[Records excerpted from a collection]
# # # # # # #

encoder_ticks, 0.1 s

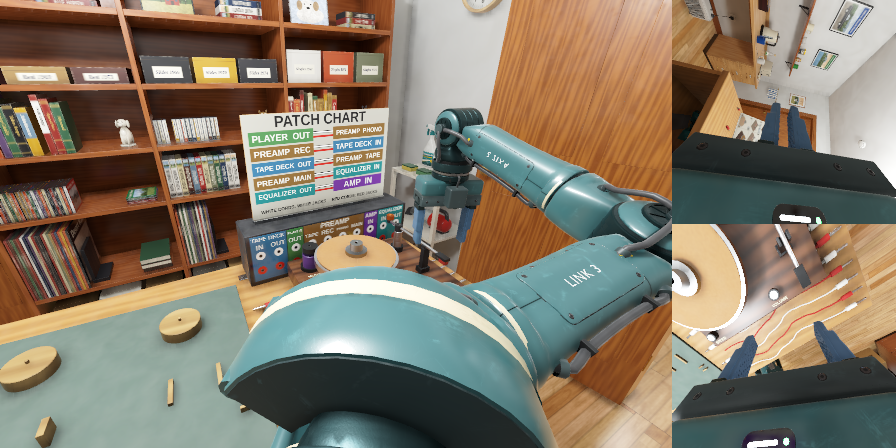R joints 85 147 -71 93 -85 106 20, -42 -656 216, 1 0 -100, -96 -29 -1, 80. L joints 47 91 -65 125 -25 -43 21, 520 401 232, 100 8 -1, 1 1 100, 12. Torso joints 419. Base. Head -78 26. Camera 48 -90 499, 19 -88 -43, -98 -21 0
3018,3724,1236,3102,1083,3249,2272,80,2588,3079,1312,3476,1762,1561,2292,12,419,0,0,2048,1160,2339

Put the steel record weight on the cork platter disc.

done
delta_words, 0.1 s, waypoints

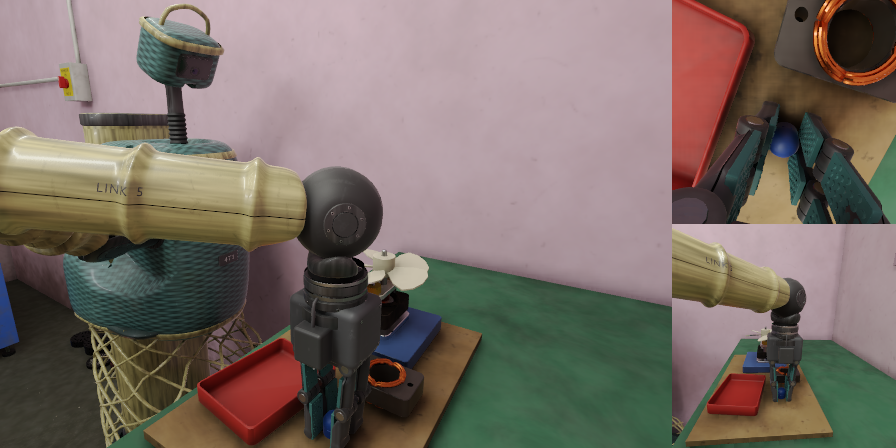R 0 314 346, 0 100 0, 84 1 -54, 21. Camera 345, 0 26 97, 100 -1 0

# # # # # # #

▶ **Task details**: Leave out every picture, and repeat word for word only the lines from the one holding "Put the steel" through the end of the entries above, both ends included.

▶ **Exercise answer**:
Put the steel record weight on the cork platter disc.

done
delta_words, 0.1 s, waypoints

R 0 314 346, 0 100 0, 84 1 -54, 21. Camera 345, 0 26 97, 100 -1 0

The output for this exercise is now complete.